An tsks, a sharp sound.
“Did a certain someone think about telling anyone about his own horrible life changing decision before making it?”
The blaring is doused by freezing water, leaving him exposed.
“…You’re right.”
An steps back to throw out her arms in intense emotion.
“Of course I am! We’re both idiots and hypocrites.” She steps forwards again to pull at the bottom of his tuxedo jacket. “Unbelievable,” she mutters, presumably to herself. “You have no idea how happy I am to see you, but at the same time—”
“You wish it was under different conditions.” Toya plants his hands firmly on her shoulders, grabbing her attention. He needs to make his point, clear. “You’re supposed to still be in Vivid Street.”
“So are you for the record.” Her stare hardens. “Can you even begin to understand how what you did affected us?”
Such obvious words, yet they strike at Toya’s heart like a knife.
“I’m sorry.”
“Akito spent days out trying to find where you were sent off to. Kohane cried so much she was barely able to see. I had to—” she cuts herself off, looking off to the side in a pained manner. “Tsukasa, Saki, I don’t know what you told them on that phone call, but— and Mizuki! They weren’t the same, and Souma—”
The knife twists, further and further.
“Stop,” Toya rasps. He never wanted to hear this, any of it. “Please.”
An does, however, her stare burns him.
Toya, raw and pained, goes on to do what he now does best, he tries to retract.
An refuses to let him, her hand grips his wrist almost like a vice.
So he does the second thing he now does best, inflicting undeserved hurt.
He’s already done it well once before.
“It’s rich to hear such things from you,” he says. She needs to let go. “Do you think if everyone reacted that way to my leaving that they would take your sudden disappearance any better?” Only the inbuilt preservation insinct impeaches him from biting off his own tongue when the tide of regret strikes.
Thick, tense, moments pass.
Toya’s heart beats loudly in his ears.
He attempts to pull away again.
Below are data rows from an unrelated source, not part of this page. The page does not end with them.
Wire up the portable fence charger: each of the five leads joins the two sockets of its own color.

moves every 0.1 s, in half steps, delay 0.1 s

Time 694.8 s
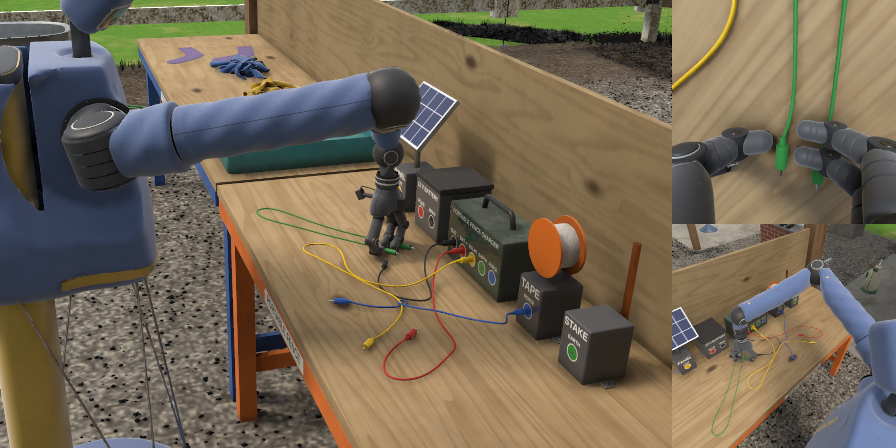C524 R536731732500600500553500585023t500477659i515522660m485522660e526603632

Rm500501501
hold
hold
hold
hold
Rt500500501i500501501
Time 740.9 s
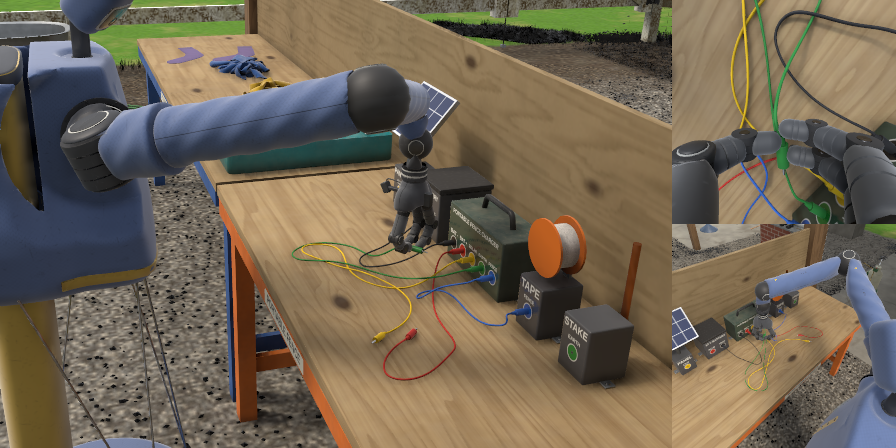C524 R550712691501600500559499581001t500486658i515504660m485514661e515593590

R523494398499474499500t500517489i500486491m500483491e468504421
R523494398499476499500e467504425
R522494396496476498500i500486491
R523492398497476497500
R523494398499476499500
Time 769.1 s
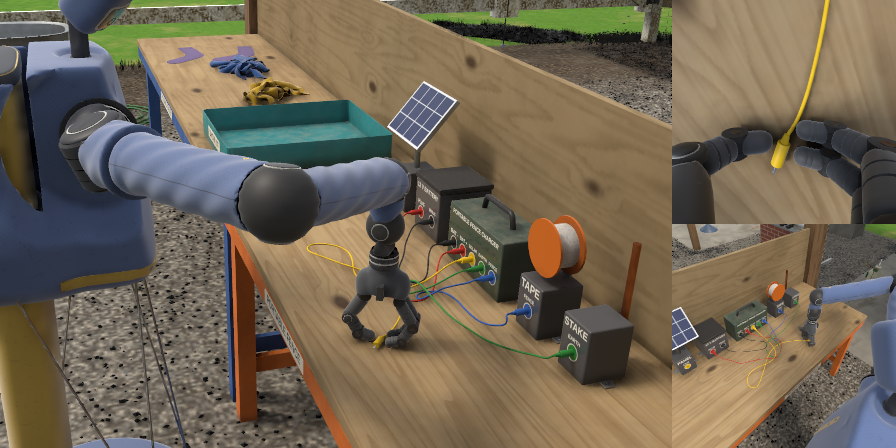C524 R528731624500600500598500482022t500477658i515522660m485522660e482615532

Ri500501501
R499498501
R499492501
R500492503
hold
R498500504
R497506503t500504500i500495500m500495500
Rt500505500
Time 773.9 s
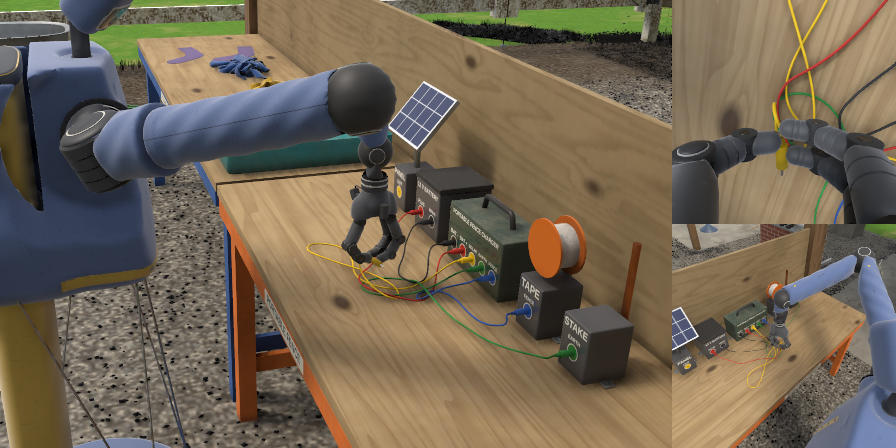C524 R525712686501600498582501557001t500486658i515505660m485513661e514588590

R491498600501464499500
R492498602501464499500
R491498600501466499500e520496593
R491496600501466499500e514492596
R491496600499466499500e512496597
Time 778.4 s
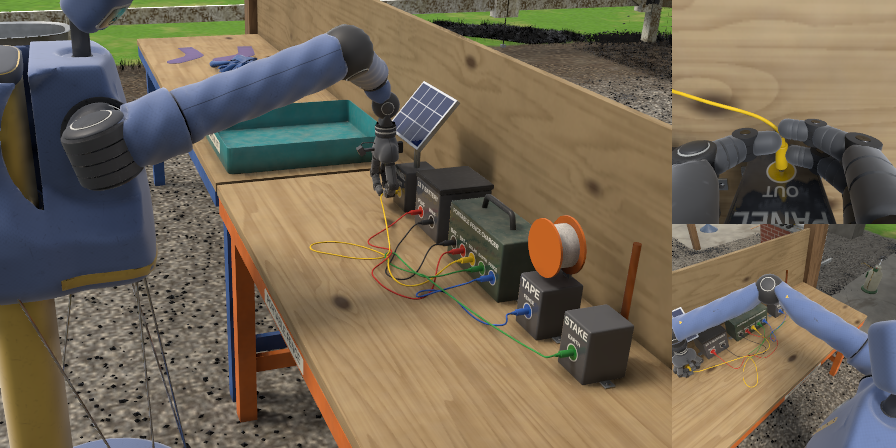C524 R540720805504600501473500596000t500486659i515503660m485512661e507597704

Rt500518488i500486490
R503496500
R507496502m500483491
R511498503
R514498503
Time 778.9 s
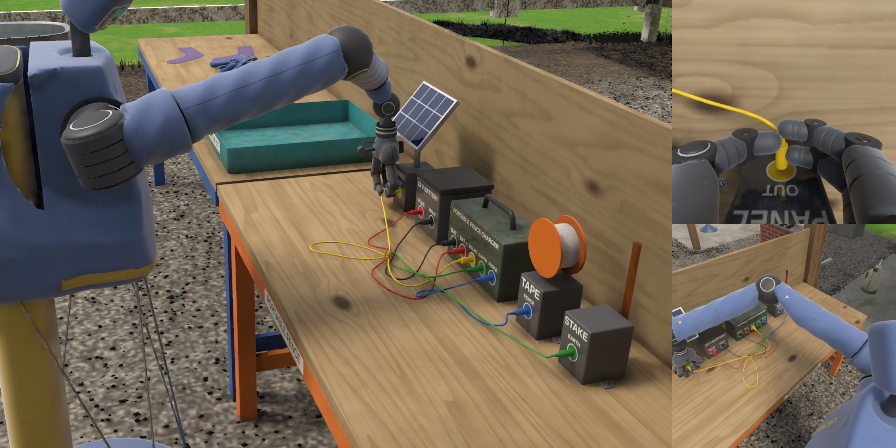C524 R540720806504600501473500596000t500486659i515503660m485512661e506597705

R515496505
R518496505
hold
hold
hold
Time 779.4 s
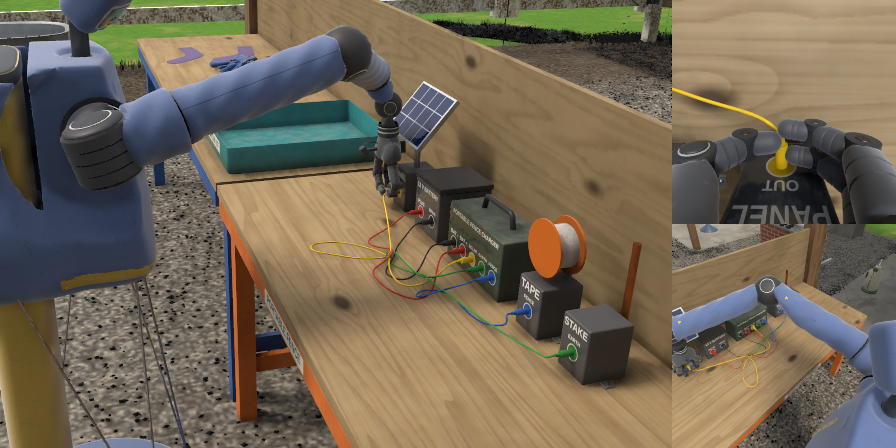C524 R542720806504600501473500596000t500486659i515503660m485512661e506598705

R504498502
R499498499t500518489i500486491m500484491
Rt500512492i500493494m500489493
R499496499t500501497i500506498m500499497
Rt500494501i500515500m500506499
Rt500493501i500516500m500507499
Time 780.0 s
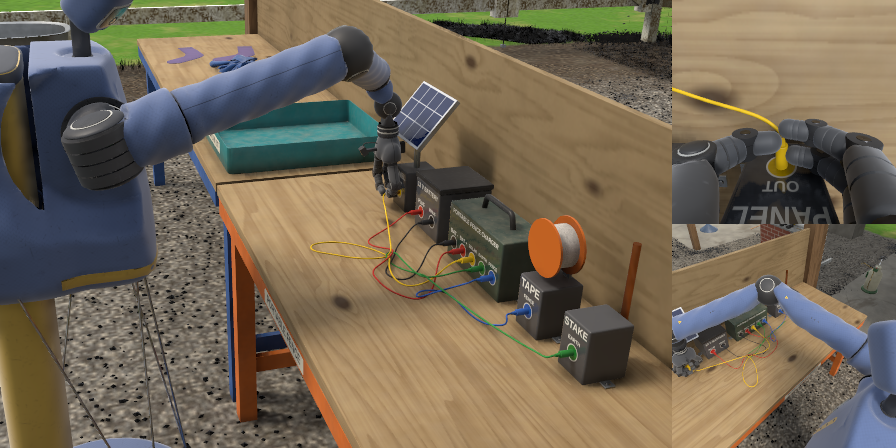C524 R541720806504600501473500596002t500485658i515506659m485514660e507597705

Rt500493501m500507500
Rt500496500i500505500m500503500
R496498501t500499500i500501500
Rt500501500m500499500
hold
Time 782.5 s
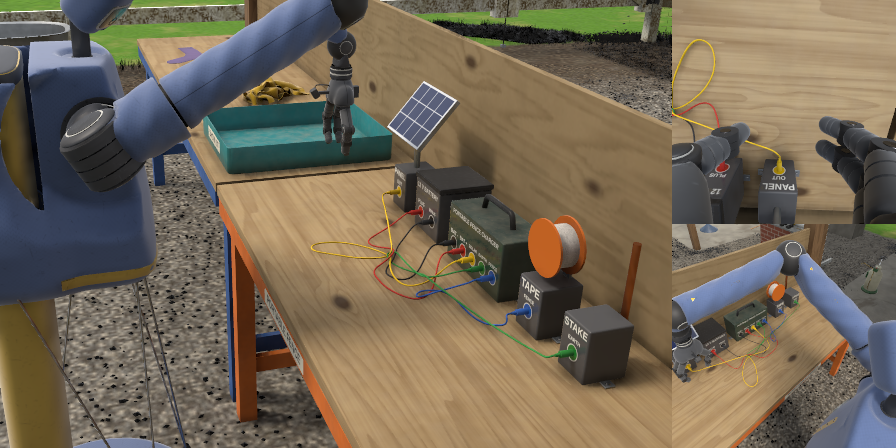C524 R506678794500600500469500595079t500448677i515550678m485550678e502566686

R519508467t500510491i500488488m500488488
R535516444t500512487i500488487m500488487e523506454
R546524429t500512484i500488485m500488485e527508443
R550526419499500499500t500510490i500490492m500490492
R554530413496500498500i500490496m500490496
An’s grip only seems to tighten, it should by all means hurt, but all Toya is able to properly feel is the sting where her eyes pierce his very being.
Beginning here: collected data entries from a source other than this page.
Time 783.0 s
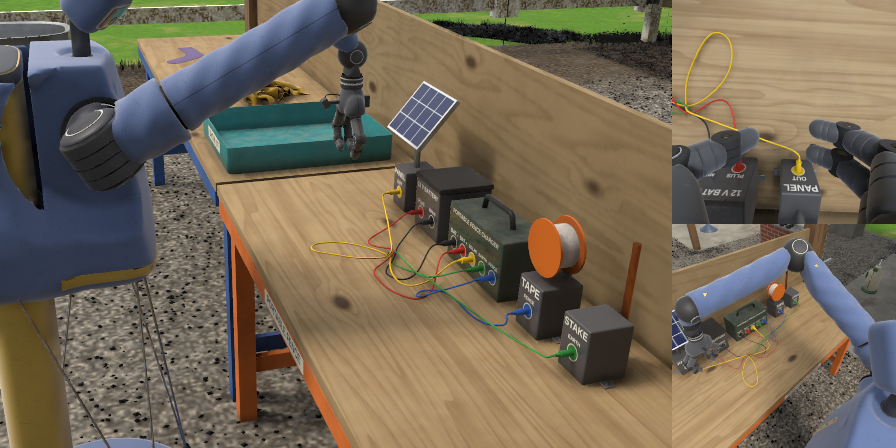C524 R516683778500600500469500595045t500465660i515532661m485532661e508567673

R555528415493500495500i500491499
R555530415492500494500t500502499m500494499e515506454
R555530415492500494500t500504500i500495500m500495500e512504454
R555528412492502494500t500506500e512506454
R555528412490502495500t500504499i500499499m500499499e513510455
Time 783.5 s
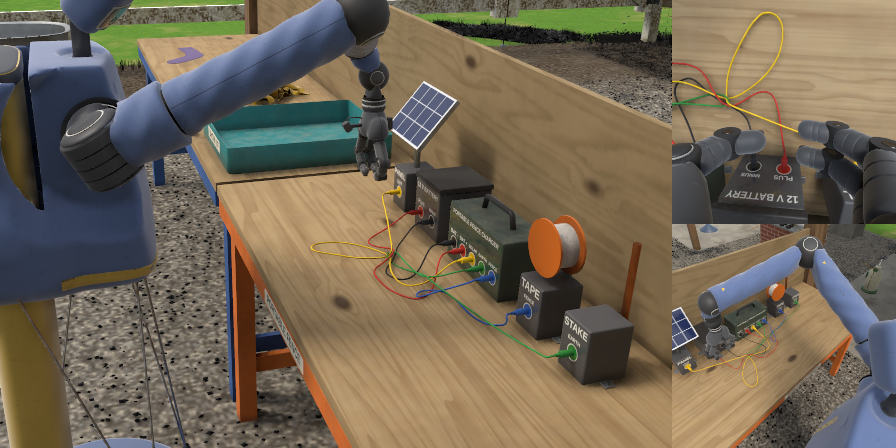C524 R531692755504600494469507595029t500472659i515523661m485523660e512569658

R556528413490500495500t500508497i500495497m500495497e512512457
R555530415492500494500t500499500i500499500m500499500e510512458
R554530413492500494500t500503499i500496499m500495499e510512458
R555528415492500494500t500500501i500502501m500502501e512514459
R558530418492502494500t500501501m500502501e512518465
“I left letters,” she near silently whispers. “I had even written one for you, for if you ever went back.” She tugs his wrist towards her. Toya moves ever so slightly nearer. “5 handwritten pages long, calling you an idiot in every sort of way known to man.” Toya desperately wishes she would stop looking at him. He wishes even more that she never looks away. “My writing had gotten much better than when you saw it last. You probably would be proud.”
“It… sounds like I would,” he tries, partly feigning the upturn of his lips. “Three entire pages of writing for a test always seemed to be pulling teeth for you, five seems like quite the achievement.”
An’s eyebrows are wobbly, unable to stay in one single expression.
“If you think that’s impressive, consider the combined 102 that I wrote for everyone else.”
“… I hoped you spellchecked.”
It’s a sudden, unexpected comment that surprises even him.
An snorts, then begins to laugh, loudly.
Her grip on him lightens.
Toya does not dare to move, only sadly witnessing her.
The sound she emits is anything but upbeat, closer to hiccups, and sorrow.
He clenches his fists, his eyes begin to burn.
An hastily closes the distance between them, wrapping her arms around his torso and squeezing him as if he were a lifeline.
Toya scrambles to return the gesture, feeling himself shaking with his desperation. He buries his face into the top of her head, hesitantly inhales in a futile bid to stop the inevitable.
“Don’t,” An almost pleads.
“I’m sorry,” he tries his best to evenly say, though he’s sure he doesn’t succeed.
She just stuffs her face into his chest, trying with all her might to bring him even closer.
“I’m sorry too,” she responds, her voice wavering.